Same thing, different industry.
Re: My experience with lawyers...
Well, my anecdote of being a lawyer is this: generally, if you are coming to a lawyer with an issue, it’s not something that was just going to magically go away. While I have some seen some monumental pissing contests, I’ve also seen quite a few issues resolved long before a lawsuit was filed and many others resolved shortly after one was filed.
Litigation is rarely dependent on milking a few cases for every dollar, it’s based on getting enough cases to be busy every moment of the day. In the latter model, putting out fires as efficiently as possible is good not bad. It makes the client happy, which leads to more cases, even in small things like this because its usually an insurance carrier, not the actual company, paying the bills.
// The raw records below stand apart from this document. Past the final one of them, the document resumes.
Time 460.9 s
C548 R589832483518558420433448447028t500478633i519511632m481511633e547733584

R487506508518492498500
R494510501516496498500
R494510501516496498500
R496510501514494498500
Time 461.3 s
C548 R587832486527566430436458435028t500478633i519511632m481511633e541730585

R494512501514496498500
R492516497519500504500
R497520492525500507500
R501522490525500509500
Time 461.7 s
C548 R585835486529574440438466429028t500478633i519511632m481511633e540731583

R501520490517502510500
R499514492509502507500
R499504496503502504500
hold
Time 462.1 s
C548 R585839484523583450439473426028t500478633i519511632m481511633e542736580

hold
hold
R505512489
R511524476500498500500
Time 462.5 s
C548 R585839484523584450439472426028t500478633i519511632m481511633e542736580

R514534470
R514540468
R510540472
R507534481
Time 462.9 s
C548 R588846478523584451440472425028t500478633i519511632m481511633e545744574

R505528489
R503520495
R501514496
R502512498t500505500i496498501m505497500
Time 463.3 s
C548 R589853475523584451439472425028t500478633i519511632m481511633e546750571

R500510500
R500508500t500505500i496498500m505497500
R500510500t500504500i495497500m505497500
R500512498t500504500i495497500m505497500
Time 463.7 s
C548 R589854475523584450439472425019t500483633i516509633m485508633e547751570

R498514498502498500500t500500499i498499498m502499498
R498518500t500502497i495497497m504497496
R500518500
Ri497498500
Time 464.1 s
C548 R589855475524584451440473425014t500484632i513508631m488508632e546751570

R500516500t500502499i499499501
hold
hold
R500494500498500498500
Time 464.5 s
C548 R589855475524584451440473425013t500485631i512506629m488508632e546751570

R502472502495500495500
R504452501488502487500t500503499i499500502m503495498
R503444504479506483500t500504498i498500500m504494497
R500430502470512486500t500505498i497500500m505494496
It also lets us maintain our sanity because, really, we don’t like staring at the same case forever.
Won't someone think of the lawyers?
/s
Re: Won't someone think of the lawyers?
You’re putting those poor destitute lawyers out of business!
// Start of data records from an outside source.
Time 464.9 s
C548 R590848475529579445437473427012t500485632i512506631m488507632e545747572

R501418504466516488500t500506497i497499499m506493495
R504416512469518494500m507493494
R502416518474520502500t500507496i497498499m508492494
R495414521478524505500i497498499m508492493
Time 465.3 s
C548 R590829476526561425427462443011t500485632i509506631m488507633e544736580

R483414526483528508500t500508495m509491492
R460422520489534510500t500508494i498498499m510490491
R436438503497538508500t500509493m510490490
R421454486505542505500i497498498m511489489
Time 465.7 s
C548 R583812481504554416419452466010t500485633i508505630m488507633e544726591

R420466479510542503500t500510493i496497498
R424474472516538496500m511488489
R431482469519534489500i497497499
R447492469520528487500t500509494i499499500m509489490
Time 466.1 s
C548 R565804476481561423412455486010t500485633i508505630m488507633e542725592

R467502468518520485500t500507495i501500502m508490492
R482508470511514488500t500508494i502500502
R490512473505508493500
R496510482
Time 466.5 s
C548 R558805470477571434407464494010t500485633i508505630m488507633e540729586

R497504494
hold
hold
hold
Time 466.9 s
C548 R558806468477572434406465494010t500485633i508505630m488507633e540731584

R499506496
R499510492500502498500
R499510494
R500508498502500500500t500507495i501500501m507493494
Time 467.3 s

Interference with business model?
Expect a lawsuit from a number of lawyers claiming interference with their business model – how dare these companies work through such a trademark “dispute” without involving those most able to provide a “settlement”.
“Fremont Brewing says it was a friendly conversation and not an acrimonious kerfuffle”
Flag on the play.
Nobody that spends more than 8 hours per day in a brewery has ever used the words “acrimonious kerfuffle”
Re: Re:
I don’t know. I could see some bespectacled brew wizard with a grey beard down to mid-chest using a phrase like that.
Tried this twice
My organization has twice seen infringements and tried to deal with them this way.
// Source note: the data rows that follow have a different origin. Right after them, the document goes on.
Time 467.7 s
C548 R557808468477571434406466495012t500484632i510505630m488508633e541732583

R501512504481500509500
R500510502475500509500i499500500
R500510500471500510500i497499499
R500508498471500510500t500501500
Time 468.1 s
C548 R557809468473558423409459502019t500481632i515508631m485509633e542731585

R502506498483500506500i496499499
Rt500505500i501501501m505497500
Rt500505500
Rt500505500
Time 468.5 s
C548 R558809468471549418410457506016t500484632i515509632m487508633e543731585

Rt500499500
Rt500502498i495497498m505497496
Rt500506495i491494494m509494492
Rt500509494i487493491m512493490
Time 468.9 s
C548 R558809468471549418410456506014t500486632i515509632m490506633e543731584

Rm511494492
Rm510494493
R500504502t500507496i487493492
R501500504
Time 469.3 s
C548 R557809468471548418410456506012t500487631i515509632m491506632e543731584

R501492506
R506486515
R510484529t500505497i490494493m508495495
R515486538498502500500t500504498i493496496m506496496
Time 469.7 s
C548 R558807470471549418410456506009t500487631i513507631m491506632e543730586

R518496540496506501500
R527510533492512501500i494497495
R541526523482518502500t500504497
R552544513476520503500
In both cases we used a lawyer, but were quite soft in terms of our request, asking the other party to change but being open to their taking quite some time to do so, so as not to burdensome to them. That is, trying to make it as low-cost and painless to change.
In the first instance, the other party was great – thanked us for the heads up about confusion, which was in neither of our interests, and changed their name after some number of months, timing the change with a big event they were planning anyway so they could rebrand in a splashy way. I wish them well.
The second time, the other party denied any possible confusion, said they were a start-up/small business so should get some slack, insisted they’d done careful legal due diligence on the name but couldn’t find the name of the attorney who had helped them just a few years before. Basically BS and lies. Not cool.
That we want to escalate to litigation.
No lawyers or asshole-ery? People acting like adults? Is this one those tricky April Fool’s jokes that happen in November?
Neat. One of the few times that the losers are the lawyers. Well done.
Collaboration Not Litigation Ale
This is actually not an isolated case in the craft beer world. A few years back Avery Brewing and Russian River both had a beer called the same name. And the beers were even of the same style.
After a phone call they decided to make a collaboration brew. It was well received and they are still making this beer today. It’s called “Collaboration not Litigation Ale”.